L’euro digitale e l’integrazione europea
La BCE sta lavorando all’introduzione dell’euro digitale da diversi anni. Gli effetti di questa nuova valuta sulla politica monetaria saranno valutabili solo quando sarà effettivamente utilizzabile dai cittadini, probabilmente non prima del 2029. Tuttavia, il segnale politico che emana da questa iniziativa è significativo. L’euro digitale rappresenta un elemento cruciale per l’autonomia strategica dell’Europa, riducendo le dipendenze tecnologiche e finanziarie dall’esterno e superando le difficoltà storiche nell’adottare decisioni comuni in tempi rapidi.
La sfida di Kevin Warsh alla Fed
La posizione di Kevin Warsh alla Federal Reserve si presenta particolarmente complessa. Scelto da Donald Trump con l’aspettativa di una politica monetaria più accomodante rispetto a quella di Jerome Powell, deve affrontare un’inflazione che supera gli obiettivi e le tensioni geopolitiche che mantengono elevati i costi energetici. A giugno, Warsh potrebbe aver convinto Trump che mantenere i tassi invariati fosse una forma di allentamento monetario, rispetto a un contesto che richiederebbe un rialzo. Questa linea potrebbe essere confermata a luglio, ma se le pressioni inflazionistiche persistessero, la Fed potrebbe dover considerare un aumento dei tassi già da settembre, nonostante le resistenze previste dalla Casa Bianca.

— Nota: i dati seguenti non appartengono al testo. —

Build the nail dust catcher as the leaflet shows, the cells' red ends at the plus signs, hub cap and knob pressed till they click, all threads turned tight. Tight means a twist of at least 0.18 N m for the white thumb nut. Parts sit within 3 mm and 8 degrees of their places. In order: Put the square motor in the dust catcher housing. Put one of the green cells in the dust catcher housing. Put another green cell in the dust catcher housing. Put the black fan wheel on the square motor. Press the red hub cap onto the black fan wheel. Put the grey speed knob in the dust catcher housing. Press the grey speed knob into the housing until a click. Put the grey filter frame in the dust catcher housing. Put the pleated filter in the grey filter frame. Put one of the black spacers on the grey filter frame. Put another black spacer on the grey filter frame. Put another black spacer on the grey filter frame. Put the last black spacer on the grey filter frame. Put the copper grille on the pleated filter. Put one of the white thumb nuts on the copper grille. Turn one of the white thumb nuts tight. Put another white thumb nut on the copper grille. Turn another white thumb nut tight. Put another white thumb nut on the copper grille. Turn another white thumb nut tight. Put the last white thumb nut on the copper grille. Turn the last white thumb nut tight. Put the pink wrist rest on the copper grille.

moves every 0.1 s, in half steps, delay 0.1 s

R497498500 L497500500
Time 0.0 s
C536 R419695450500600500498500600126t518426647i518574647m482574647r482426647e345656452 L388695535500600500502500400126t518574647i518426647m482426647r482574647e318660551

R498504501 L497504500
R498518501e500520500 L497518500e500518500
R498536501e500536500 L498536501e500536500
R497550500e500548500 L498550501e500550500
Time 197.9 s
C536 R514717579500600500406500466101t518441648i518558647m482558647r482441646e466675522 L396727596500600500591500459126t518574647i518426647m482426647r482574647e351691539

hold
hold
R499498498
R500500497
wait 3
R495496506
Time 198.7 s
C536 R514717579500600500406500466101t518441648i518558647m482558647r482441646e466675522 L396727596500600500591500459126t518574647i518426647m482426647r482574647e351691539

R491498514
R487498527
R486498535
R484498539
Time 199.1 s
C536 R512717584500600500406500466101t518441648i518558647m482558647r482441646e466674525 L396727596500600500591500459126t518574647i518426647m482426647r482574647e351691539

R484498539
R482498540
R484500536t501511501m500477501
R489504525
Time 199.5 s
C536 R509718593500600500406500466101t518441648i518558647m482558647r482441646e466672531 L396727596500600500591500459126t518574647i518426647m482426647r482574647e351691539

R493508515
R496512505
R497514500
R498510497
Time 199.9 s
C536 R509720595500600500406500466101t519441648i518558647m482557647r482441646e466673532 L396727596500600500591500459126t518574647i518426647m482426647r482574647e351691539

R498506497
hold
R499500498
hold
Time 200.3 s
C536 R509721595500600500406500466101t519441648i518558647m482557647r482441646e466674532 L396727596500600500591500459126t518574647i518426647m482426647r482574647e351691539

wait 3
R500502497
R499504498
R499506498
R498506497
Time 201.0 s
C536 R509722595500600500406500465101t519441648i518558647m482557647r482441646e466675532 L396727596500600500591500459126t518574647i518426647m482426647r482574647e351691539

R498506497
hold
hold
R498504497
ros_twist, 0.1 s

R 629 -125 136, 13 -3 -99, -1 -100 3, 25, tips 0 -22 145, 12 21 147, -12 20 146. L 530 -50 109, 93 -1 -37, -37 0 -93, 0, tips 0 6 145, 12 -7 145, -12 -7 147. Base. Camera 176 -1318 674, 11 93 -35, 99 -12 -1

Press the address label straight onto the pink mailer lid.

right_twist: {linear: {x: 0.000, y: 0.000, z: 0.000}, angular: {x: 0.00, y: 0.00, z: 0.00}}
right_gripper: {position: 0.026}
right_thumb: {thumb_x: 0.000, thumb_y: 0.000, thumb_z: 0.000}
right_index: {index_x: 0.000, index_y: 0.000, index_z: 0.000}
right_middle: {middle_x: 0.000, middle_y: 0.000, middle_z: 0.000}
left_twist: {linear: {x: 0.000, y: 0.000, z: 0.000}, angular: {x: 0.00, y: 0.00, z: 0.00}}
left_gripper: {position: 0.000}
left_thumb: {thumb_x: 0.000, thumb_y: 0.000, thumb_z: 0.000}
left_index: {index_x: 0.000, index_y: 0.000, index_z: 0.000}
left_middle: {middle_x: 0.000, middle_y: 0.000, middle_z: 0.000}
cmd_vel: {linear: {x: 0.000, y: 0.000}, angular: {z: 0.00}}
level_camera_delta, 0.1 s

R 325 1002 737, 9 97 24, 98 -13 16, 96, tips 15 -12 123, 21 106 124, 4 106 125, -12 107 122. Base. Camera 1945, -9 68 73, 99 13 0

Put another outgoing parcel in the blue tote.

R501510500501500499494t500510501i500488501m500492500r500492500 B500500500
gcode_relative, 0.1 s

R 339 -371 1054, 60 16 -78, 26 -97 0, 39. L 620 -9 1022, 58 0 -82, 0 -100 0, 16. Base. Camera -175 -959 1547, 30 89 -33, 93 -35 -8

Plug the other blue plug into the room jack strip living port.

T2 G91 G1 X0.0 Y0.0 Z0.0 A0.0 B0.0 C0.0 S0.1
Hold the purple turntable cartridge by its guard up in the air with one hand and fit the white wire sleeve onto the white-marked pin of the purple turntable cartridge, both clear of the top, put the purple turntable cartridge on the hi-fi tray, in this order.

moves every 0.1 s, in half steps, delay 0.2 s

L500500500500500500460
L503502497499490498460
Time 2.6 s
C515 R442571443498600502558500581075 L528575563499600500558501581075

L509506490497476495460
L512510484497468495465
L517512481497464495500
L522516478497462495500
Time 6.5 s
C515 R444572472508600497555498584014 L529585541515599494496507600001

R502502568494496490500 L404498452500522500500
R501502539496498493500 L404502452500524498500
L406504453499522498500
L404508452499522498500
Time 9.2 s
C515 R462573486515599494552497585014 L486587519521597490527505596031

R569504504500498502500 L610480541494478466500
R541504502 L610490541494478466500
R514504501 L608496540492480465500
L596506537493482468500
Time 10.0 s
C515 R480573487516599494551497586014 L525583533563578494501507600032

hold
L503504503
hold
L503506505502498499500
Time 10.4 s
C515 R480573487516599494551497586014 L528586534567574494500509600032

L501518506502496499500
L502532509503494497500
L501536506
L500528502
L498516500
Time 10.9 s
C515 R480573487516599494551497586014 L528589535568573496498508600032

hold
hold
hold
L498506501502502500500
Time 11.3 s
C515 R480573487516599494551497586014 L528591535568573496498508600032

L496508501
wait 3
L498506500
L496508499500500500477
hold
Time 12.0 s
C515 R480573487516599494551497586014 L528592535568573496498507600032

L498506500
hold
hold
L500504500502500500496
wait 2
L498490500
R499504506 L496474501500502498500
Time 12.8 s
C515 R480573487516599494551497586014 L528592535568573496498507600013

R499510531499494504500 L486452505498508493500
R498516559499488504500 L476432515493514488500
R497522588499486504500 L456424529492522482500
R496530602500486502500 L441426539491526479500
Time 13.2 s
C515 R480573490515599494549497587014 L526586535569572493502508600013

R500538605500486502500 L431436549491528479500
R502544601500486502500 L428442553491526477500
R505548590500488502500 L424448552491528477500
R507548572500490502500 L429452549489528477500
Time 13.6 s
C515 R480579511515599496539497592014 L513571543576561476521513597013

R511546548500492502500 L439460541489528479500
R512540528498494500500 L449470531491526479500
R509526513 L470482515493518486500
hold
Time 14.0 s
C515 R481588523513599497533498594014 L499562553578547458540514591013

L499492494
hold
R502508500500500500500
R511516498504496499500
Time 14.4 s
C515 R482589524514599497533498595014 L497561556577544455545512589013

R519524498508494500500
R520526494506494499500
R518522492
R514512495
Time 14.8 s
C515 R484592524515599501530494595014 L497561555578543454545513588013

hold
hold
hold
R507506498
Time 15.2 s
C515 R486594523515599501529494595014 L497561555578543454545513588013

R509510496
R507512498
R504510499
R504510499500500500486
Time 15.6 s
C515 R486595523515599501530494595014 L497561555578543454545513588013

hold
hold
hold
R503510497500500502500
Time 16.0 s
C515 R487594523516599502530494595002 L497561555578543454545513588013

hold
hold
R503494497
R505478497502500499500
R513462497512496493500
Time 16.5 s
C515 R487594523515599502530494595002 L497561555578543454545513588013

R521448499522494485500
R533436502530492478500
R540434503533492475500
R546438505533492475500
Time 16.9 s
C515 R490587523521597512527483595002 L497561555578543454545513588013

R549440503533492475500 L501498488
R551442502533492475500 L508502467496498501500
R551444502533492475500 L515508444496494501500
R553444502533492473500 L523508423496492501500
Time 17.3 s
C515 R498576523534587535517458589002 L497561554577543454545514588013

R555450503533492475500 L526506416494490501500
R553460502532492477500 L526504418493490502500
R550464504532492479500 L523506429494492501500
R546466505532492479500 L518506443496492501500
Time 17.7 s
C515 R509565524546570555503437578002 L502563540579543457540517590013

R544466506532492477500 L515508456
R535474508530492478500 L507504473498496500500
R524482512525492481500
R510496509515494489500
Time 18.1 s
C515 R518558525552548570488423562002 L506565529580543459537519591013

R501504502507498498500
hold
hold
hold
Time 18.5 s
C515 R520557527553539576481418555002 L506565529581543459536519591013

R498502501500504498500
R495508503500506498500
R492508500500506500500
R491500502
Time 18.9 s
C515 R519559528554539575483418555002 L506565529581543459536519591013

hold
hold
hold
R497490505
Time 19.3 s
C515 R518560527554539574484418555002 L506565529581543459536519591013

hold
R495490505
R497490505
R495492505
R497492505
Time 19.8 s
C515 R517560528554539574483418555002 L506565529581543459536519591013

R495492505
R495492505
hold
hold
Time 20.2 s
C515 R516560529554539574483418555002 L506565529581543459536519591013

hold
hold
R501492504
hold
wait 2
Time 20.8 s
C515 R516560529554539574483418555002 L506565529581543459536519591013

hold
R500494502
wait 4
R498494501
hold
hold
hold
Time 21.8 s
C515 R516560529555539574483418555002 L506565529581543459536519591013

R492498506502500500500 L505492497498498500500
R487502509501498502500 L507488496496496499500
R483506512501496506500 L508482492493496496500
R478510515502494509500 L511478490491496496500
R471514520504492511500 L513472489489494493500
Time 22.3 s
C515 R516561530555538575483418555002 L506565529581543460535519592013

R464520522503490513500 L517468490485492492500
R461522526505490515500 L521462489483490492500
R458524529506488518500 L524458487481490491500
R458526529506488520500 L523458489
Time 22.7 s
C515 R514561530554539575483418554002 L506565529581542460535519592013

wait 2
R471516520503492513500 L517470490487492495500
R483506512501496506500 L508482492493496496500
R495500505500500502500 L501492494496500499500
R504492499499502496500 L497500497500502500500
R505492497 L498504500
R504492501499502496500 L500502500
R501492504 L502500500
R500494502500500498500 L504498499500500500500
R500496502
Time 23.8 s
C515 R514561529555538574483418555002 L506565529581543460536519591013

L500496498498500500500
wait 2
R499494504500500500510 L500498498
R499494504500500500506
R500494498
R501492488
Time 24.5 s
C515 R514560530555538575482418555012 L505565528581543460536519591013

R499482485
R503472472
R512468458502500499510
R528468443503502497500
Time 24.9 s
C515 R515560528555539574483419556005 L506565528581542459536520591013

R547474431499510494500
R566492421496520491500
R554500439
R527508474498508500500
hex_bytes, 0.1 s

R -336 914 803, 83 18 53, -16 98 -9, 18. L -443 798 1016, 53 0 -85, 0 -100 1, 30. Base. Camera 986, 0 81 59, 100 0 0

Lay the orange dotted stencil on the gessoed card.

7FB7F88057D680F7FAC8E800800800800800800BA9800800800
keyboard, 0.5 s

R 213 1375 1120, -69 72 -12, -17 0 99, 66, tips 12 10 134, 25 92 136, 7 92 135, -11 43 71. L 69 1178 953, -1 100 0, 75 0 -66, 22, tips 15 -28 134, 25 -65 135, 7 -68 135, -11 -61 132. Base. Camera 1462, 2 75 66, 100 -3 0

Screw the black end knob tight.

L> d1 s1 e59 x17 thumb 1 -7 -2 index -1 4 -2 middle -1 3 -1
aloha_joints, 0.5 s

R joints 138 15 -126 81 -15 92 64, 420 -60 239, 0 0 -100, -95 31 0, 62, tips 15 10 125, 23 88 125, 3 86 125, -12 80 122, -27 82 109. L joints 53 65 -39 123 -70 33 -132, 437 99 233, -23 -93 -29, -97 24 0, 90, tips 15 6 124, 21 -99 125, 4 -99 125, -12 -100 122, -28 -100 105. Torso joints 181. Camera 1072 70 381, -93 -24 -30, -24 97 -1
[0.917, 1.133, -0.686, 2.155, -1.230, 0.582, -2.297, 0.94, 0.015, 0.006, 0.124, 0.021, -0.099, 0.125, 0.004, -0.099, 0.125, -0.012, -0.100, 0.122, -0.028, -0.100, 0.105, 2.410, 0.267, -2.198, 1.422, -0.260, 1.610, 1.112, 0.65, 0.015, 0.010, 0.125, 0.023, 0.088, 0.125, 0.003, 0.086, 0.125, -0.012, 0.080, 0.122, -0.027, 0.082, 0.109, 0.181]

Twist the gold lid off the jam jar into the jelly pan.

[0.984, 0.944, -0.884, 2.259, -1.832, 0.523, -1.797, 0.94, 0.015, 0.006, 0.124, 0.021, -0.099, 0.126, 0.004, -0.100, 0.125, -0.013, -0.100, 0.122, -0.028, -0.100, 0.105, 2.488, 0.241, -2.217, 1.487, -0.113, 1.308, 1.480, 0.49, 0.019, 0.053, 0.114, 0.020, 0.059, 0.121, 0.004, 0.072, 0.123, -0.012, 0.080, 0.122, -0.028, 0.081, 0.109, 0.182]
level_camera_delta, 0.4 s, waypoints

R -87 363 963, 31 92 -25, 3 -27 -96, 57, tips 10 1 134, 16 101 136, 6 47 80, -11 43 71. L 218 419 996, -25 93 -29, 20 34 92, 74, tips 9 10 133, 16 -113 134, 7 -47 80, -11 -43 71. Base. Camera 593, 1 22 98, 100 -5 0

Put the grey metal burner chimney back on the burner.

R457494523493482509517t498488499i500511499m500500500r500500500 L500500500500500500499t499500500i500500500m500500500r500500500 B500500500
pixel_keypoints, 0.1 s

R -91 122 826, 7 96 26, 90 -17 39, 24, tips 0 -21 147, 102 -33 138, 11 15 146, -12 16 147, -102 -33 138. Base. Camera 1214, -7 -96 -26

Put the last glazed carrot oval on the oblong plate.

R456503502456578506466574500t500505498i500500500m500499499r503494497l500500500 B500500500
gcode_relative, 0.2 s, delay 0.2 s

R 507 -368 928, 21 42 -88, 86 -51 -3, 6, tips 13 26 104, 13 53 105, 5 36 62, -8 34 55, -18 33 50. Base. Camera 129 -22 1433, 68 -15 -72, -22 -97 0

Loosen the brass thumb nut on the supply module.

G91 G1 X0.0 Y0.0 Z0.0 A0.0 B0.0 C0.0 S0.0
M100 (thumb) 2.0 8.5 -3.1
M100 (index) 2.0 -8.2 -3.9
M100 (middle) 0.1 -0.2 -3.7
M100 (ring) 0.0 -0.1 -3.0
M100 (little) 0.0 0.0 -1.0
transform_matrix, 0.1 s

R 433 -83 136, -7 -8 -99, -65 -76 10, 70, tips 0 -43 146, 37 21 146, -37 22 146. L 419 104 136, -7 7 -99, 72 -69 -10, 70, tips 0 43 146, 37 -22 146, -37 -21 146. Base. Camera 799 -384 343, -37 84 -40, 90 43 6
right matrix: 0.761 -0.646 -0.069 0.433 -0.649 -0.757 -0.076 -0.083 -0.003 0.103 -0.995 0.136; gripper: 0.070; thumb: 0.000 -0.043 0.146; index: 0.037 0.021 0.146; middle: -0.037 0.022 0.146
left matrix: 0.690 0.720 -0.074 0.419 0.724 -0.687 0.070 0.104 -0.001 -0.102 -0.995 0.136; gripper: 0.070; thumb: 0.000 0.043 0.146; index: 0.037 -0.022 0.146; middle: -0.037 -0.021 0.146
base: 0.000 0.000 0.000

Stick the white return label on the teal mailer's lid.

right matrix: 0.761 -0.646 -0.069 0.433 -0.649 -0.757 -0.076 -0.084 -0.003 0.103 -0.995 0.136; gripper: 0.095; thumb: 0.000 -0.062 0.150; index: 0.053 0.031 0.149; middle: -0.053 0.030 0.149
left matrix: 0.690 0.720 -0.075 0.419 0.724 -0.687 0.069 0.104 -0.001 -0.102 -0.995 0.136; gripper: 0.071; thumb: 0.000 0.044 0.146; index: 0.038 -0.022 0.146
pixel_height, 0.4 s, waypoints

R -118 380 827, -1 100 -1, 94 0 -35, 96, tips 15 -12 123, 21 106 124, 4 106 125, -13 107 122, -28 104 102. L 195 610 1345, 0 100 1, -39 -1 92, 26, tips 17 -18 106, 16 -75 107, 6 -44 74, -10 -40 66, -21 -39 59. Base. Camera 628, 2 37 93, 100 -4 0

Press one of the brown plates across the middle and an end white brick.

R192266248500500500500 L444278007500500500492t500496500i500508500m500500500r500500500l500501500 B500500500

Prospettive per l’economia globale
L’economia mondiale ha mostrato una notevole resilienza di fronte agli shock geopolitici ed energetici degli ultimi anni. Tuttavia, nessuna economia è in grado di assorbire eventi di tale portata indefinitamente senza conseguenze. È necessario un segnale di distensione, ma al momento non si intravedono prospettive positive. Gli investimenti massicci nell’intelligenza artificiale stanno sostenendo la crescita globale, ma sorgono dubbi sulla rapidità con cui questi investimenti si tradurranno in un incremento della produttività. Nel frattempo, gli effetti sul mercato del lavoro sono già evidenti e potrebbero portare a un aumento della disoccupazione strutturale, gravando ulteriormente sui bilanci pubblici già pesanti di debito.
La Cina e la sua crescita deludente
La Cina sta mostrando un rallentamento significativo, registrando uno dei tassi di crescita più bassi degli ultimi anni, mentre la domanda interna rimane debole. Nonostante il nuovo Piano Quinquennale, non si osservano segnali chiari di un riequilibrio verso un modello economico più orientato ai consumi, mentre il declino demografico inizia a manifestare i suoi effetti. Parallelamente, le tensioni geopolitiche stanno aumentando l’importanza strategica di Pechino in vari contesti internazionali, dall’Asia sud-orientale all’Africa, ampliando la sua influenza politica ed economica.
Volatilità dei prezzi del petrolio e prospettive future
Si prevede che il conflitto in Medio Oriente non si concluda rapidamente. A meno di un’escalation militare significativa da parte degli Stati Uniti, che appare improbabile, è più realistico aspettarsi un conflitto di logoramento con fasi di tensione variabili. Nel breve termine, è possibile che le tensioni aumentino, soprattutto in vista delle elezioni di mid-term negli Stati Uniti, un momento cruciale per Trump. In questo contesto, ci si aspetta che il prezzo del petrolio si attesti mediamente tra 80 e 90 dollari al barile, con possibilità di picchi verso i 100 dollari in momenti critici e cali nell’area dei 60-70 dollari durante periodi di maggiore distensione. Un simile scenario complicherà ulteriormente il ritorno dell’inflazione verso gli obiettivi delle principali banche centrali e continuerà a ostacolare la crescita economica globale.